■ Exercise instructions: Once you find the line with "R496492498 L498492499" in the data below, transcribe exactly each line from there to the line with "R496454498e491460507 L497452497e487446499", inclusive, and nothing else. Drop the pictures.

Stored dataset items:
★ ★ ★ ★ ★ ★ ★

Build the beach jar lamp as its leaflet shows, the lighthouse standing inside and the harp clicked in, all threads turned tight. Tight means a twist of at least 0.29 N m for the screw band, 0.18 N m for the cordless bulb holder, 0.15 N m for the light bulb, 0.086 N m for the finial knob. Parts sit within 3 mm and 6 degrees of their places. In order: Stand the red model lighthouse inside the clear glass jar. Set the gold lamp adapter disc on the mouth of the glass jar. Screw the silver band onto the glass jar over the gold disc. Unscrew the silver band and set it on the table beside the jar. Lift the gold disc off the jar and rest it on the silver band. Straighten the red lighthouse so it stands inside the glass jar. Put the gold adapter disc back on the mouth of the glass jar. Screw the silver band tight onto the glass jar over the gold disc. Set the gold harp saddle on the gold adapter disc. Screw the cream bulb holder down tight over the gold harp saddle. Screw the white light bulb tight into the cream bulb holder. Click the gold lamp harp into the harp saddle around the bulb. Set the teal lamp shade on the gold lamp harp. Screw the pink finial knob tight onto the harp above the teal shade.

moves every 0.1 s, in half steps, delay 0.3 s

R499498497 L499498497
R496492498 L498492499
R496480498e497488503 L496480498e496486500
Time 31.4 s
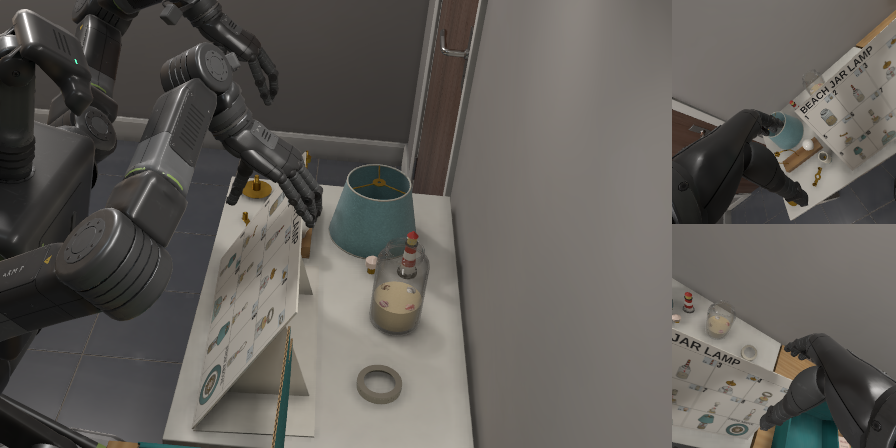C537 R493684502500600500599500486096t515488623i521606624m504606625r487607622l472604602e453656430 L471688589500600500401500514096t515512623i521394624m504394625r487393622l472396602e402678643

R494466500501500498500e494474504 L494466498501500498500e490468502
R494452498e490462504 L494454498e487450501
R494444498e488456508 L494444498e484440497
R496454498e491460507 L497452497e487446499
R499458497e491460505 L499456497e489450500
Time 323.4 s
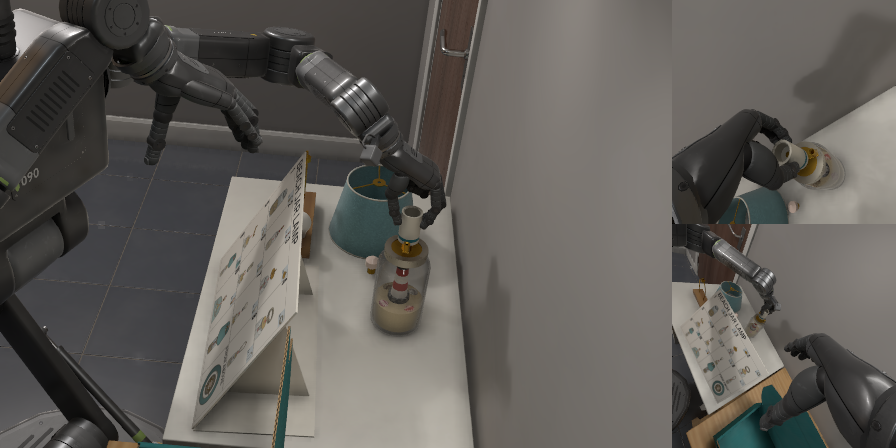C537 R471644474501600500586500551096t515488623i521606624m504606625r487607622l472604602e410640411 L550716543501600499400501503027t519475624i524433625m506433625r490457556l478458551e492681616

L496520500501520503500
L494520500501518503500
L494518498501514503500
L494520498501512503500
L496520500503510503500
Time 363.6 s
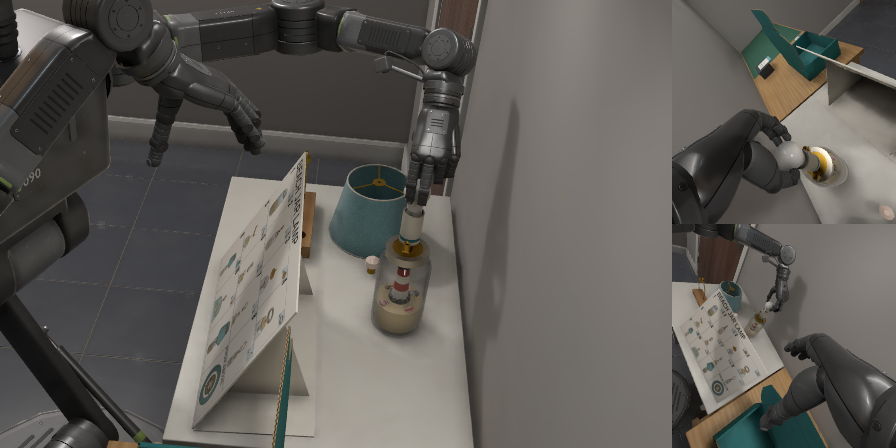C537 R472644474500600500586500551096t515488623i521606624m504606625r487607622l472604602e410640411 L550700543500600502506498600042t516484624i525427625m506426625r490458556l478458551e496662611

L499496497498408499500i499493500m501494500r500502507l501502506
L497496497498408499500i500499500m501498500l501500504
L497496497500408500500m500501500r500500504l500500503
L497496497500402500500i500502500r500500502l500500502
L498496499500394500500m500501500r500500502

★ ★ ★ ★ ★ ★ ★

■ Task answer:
R496492498 L498492499
R496480498e497488503 L496480498e496486500
Time 31.4 s
C537 R493684502500600500599500486096t515488623i521606624m504606625r487607622l472604602e453656430 L471688589500600500401500514096t515512623i521394624m504394625r487393622l472396602e402678643

R494466500501500498500e494474504 L494466498501500498500e490468502
R494452498e490462504 L494454498e487450501
R494444498e488456508 L494444498e484440497
R496454498e491460507 L497452497e487446499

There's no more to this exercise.